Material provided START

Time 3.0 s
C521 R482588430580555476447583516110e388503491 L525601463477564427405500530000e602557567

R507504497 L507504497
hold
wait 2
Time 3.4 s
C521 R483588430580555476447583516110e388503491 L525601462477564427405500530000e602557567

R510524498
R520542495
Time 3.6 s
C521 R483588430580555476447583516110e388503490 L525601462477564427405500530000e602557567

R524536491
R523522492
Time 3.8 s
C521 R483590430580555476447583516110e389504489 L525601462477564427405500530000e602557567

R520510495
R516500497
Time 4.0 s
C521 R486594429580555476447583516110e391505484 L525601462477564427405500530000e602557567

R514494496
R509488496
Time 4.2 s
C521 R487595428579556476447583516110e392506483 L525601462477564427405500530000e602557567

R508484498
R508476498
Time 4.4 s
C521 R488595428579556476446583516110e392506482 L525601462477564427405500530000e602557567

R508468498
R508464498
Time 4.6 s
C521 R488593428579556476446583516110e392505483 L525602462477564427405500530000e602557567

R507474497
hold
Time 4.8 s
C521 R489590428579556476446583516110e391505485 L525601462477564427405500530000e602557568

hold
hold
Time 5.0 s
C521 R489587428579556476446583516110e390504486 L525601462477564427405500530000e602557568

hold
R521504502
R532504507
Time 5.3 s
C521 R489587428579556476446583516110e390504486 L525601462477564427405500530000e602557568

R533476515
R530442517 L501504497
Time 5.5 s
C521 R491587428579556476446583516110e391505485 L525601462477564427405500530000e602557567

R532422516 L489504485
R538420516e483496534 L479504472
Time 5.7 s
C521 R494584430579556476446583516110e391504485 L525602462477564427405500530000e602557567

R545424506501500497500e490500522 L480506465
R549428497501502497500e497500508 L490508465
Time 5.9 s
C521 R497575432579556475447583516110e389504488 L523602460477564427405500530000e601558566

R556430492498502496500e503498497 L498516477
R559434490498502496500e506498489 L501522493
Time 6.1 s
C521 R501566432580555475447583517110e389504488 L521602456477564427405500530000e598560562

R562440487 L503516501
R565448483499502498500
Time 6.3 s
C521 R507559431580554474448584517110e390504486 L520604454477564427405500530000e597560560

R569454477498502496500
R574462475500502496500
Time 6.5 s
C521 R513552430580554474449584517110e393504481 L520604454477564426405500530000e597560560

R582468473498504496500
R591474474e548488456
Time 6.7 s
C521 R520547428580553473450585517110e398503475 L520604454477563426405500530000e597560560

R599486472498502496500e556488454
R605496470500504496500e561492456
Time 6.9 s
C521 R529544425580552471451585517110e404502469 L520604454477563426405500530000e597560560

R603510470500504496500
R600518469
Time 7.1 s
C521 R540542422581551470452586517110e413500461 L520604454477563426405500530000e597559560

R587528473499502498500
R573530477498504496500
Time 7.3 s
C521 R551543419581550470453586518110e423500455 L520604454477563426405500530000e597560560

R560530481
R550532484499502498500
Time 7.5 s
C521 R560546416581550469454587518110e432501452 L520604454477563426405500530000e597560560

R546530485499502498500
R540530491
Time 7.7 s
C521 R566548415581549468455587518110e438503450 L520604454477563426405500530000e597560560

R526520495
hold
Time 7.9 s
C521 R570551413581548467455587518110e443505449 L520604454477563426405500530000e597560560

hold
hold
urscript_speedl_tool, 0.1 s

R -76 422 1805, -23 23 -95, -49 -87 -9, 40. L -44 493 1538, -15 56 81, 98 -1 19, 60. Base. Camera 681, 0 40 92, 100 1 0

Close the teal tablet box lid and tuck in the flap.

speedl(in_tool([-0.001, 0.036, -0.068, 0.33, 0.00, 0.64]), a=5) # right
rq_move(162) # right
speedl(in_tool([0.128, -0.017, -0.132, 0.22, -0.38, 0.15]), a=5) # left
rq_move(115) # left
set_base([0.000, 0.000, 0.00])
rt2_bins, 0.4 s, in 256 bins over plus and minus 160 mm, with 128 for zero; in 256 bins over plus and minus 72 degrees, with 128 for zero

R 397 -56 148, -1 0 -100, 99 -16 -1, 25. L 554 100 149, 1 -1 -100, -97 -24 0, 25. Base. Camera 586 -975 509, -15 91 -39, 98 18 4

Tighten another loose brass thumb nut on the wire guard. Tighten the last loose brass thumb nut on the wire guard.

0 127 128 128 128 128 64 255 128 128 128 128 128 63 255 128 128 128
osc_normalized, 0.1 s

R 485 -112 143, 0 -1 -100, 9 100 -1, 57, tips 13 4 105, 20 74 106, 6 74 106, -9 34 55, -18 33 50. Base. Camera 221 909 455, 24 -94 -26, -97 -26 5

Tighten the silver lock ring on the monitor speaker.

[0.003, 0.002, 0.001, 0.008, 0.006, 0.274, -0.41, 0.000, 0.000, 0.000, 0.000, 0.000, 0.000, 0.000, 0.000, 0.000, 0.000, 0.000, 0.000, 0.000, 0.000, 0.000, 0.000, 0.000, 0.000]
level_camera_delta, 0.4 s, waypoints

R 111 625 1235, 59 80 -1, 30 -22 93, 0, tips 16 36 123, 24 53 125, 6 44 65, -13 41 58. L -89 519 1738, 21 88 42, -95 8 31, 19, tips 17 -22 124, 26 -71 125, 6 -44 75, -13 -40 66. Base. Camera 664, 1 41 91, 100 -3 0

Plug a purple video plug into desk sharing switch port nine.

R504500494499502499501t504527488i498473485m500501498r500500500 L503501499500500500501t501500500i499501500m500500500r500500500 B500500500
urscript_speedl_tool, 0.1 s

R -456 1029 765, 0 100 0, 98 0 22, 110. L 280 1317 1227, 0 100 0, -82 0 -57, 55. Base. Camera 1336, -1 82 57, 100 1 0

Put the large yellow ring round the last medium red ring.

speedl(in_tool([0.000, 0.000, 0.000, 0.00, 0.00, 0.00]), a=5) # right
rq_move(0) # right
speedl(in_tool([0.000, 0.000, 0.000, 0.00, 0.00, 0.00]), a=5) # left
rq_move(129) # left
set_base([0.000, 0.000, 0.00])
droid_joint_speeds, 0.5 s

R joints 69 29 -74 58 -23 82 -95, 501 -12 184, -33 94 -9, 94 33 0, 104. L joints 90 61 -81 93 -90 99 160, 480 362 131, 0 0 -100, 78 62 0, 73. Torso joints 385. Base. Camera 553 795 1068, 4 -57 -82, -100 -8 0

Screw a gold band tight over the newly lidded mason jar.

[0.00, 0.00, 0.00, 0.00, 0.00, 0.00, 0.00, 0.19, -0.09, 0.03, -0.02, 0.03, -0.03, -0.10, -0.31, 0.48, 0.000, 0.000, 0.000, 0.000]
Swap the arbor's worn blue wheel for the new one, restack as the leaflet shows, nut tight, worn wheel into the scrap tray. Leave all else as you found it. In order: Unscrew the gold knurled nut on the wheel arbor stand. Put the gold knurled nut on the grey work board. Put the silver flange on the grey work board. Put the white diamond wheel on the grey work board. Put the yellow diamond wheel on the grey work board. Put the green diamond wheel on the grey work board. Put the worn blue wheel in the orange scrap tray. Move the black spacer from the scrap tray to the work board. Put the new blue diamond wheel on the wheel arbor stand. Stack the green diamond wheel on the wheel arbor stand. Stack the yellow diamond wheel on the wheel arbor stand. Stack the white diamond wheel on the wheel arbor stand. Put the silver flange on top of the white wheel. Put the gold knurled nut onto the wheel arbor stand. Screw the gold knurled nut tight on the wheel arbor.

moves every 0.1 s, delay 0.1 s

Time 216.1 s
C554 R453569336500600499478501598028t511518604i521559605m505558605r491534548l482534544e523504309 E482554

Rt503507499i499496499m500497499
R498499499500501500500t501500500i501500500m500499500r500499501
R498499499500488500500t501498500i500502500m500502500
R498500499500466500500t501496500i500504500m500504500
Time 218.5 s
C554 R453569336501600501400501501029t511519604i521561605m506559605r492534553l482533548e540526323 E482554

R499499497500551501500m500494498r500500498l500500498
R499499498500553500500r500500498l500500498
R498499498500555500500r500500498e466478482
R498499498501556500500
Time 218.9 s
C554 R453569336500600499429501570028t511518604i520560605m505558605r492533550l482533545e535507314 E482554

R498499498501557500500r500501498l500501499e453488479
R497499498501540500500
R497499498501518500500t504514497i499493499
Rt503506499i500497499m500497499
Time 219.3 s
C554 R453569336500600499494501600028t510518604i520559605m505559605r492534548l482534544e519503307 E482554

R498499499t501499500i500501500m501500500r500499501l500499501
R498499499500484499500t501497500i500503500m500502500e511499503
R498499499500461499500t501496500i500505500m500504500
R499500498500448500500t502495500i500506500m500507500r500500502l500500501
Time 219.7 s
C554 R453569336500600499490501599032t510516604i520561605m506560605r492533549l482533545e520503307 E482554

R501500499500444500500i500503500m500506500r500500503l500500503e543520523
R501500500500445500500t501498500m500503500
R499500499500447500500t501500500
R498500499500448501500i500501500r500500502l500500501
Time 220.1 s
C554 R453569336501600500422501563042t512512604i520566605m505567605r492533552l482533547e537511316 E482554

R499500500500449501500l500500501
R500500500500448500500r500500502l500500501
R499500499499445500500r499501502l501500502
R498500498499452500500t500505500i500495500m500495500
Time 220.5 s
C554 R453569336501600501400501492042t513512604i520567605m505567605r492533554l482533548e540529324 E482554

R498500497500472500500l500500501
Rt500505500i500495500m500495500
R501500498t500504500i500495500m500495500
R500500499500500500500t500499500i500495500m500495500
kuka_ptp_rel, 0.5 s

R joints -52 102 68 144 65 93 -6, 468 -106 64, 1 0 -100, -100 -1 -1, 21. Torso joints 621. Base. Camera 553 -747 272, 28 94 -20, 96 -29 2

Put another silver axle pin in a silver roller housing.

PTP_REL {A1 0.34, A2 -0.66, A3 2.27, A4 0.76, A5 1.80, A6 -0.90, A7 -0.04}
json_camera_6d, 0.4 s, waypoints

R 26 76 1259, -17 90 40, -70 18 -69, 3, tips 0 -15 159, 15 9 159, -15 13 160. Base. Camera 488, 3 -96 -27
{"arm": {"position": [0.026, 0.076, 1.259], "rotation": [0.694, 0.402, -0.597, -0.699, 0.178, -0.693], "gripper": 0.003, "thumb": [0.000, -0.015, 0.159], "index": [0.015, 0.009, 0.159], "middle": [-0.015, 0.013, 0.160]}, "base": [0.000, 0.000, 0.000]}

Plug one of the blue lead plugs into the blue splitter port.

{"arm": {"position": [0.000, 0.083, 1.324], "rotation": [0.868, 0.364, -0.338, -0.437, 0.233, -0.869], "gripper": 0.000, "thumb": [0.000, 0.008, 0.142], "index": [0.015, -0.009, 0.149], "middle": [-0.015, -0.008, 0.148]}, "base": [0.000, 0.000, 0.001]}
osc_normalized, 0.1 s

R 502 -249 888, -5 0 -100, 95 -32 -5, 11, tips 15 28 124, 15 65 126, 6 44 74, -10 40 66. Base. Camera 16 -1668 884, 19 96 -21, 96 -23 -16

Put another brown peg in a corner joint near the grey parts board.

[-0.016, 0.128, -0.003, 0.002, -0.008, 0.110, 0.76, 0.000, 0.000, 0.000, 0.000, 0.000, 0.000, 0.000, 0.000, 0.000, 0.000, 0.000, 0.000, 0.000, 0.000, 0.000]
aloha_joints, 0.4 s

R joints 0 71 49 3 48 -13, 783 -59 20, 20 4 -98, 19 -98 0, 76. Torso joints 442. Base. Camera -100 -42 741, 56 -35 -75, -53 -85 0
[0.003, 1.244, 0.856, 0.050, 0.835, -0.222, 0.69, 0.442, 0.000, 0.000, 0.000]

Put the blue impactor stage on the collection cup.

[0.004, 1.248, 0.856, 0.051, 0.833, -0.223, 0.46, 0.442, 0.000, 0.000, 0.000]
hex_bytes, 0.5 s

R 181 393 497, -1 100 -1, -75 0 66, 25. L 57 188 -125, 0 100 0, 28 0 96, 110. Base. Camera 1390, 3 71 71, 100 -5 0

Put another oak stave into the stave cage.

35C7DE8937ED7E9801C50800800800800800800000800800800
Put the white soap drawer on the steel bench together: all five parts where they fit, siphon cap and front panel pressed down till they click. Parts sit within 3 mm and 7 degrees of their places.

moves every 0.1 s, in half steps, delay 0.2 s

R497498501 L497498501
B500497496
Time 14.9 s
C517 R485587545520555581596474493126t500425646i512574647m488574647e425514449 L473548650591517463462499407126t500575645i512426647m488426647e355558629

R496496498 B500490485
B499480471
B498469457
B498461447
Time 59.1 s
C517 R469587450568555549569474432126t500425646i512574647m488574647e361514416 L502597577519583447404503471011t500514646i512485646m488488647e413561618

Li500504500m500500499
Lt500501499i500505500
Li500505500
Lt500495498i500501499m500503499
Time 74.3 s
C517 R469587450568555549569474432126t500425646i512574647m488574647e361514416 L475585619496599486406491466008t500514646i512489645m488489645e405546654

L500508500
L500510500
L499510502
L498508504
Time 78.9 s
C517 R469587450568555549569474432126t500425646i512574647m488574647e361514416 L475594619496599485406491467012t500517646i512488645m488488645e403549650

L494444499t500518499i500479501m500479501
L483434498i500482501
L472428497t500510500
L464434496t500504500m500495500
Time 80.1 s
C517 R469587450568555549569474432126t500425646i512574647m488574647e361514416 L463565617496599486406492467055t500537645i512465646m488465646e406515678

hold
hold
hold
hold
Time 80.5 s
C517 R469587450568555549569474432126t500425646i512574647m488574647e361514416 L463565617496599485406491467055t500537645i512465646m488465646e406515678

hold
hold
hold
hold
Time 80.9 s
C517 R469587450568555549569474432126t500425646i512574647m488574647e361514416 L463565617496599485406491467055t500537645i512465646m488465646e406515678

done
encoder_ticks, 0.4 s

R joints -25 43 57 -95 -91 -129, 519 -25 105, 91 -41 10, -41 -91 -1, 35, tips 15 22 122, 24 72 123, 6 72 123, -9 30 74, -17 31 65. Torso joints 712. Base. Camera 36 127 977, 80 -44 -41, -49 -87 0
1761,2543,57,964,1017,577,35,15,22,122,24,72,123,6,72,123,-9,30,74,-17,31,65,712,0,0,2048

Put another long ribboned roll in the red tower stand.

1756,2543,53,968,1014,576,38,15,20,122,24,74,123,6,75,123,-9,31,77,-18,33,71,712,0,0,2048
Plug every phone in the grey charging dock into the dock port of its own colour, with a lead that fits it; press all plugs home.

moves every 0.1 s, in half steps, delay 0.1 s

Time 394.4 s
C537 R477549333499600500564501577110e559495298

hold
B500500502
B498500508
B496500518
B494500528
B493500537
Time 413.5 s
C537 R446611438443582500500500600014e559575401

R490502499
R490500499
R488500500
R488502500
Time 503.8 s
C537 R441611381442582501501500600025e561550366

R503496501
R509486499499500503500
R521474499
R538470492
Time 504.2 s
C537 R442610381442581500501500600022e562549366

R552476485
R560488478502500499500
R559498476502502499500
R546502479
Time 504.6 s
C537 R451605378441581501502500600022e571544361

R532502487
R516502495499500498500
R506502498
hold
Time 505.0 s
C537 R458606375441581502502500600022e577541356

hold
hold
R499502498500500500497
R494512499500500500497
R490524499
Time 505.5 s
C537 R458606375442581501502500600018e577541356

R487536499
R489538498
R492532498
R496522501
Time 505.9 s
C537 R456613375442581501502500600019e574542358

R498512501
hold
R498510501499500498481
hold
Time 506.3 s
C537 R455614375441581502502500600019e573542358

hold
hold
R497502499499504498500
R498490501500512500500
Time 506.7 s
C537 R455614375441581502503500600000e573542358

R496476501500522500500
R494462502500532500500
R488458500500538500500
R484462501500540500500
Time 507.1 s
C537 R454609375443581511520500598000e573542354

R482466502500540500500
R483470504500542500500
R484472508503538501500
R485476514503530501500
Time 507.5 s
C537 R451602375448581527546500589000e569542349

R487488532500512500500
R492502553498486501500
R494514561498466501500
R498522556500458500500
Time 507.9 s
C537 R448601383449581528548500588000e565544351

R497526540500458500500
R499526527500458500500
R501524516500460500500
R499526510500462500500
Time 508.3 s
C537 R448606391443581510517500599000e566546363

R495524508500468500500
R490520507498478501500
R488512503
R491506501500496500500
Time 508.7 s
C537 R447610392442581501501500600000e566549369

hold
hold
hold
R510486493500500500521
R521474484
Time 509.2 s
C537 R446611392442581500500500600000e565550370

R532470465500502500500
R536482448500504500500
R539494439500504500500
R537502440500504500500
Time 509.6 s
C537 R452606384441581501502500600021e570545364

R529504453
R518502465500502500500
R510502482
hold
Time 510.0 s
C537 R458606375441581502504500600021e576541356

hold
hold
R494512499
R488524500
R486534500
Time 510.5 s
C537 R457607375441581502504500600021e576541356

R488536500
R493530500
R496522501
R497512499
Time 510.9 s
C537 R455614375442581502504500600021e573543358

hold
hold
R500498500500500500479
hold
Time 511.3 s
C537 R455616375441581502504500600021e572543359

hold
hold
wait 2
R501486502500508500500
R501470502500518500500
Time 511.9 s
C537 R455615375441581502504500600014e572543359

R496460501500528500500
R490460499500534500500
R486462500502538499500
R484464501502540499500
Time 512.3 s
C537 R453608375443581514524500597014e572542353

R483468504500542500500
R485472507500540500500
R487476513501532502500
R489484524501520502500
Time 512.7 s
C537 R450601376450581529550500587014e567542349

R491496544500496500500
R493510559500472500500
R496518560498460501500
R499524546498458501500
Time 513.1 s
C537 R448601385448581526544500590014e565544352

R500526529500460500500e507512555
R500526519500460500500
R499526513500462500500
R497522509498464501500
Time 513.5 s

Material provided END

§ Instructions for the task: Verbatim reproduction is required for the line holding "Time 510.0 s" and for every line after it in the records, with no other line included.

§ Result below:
Time 510.0 s
C537 R458606375441581502504500600021e576541356

hold
hold
R494512499
R488524500
R486534500
Time 510.5 s
C537 R457607375441581502504500600021e576541356

R488536500
R493530500
R496522501
R497512499
Time 510.9 s
C537 R455614375442581502504500600021e573543358

hold
hold
R500498500500500500479
hold
Time 511.3 s
C537 R455616375441581502504500600021e572543359

hold
hold
wait 2
R501486502500508500500
R501470502500518500500
Time 511.9 s
C537 R455615375441581502504500600014e572543359

R496460501500528500500
R490460499500534500500
R486462500502538499500
R484464501502540499500
Time 512.3 s
C537 R453608375443581514524500597014e572542353

R483468504500542500500
R485472507500540500500
R487476513501532502500
R489484524501520502500
Time 512.7 s
C537 R450601376450581529550500587014e567542349

R491496544500496500500
R493510559500472500500
R496518560498460501500
R499524546498458501500
Time 513.1 s
C537 R448601385448581526544500590014e565544352

R500526529500460500500e507512555
R500526519500460500500
R499526513500462500500
R497522509498464501500
Time 513.5 s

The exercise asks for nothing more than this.